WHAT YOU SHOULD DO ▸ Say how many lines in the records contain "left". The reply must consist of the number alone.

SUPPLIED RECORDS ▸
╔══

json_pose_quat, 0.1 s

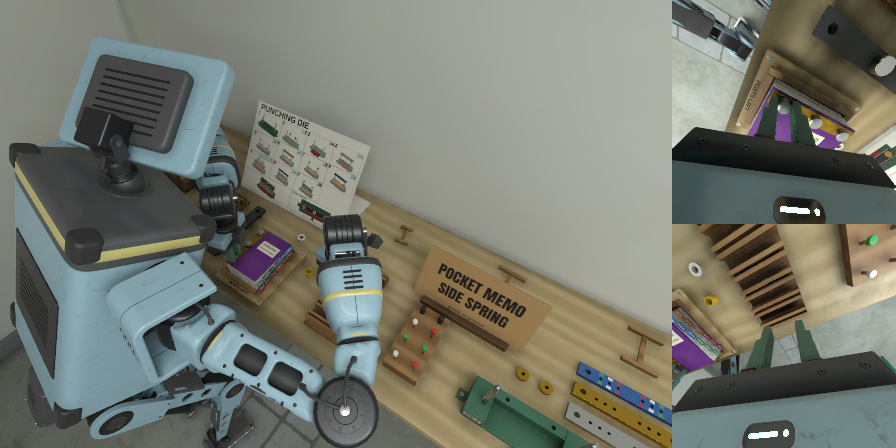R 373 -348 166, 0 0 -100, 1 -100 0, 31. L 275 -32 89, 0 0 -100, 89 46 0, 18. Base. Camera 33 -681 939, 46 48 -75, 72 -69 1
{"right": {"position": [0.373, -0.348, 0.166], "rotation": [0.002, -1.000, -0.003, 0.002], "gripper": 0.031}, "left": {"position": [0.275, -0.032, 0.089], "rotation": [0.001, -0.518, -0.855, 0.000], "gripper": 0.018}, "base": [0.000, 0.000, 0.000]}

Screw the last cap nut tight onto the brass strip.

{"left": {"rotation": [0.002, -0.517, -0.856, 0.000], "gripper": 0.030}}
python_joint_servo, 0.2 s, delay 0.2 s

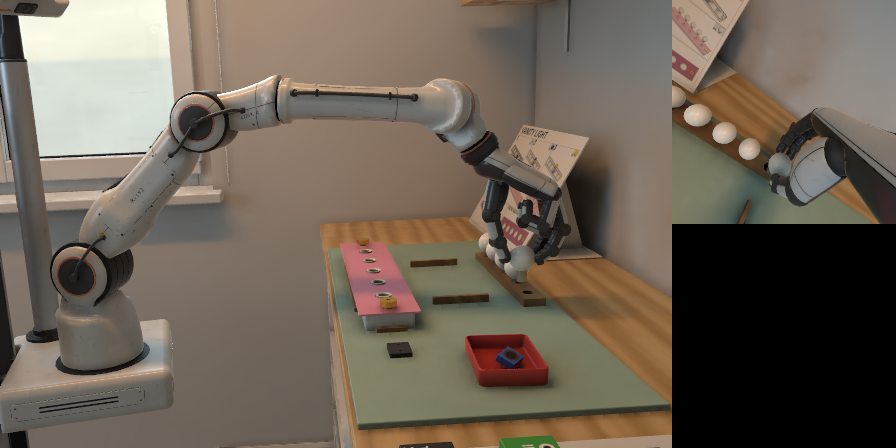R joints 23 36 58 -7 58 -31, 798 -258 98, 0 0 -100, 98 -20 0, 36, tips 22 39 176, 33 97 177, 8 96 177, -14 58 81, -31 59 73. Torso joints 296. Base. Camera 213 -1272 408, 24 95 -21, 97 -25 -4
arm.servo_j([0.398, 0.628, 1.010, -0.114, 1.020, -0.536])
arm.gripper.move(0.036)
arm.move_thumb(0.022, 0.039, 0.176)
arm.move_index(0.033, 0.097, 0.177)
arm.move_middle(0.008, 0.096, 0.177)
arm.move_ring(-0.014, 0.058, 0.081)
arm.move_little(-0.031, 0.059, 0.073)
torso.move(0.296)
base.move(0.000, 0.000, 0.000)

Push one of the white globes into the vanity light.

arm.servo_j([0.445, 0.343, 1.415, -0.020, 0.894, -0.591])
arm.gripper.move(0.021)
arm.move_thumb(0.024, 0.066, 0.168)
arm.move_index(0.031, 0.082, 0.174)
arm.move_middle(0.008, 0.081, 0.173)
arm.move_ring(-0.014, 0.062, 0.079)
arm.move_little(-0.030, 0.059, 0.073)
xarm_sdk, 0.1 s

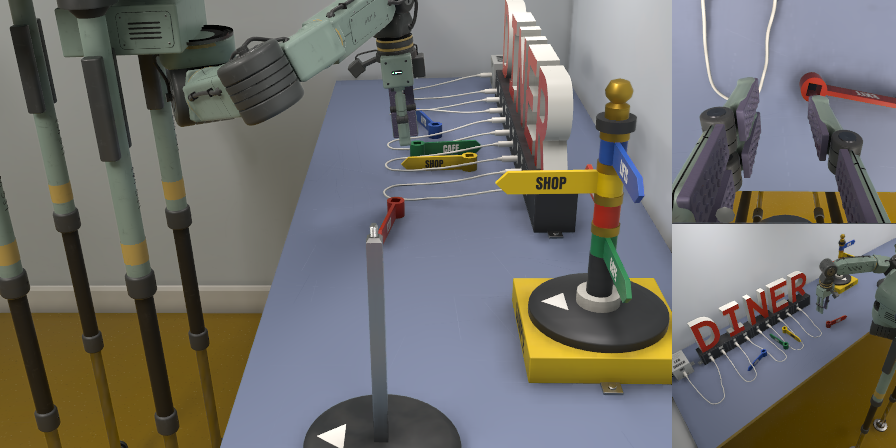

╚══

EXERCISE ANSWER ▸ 2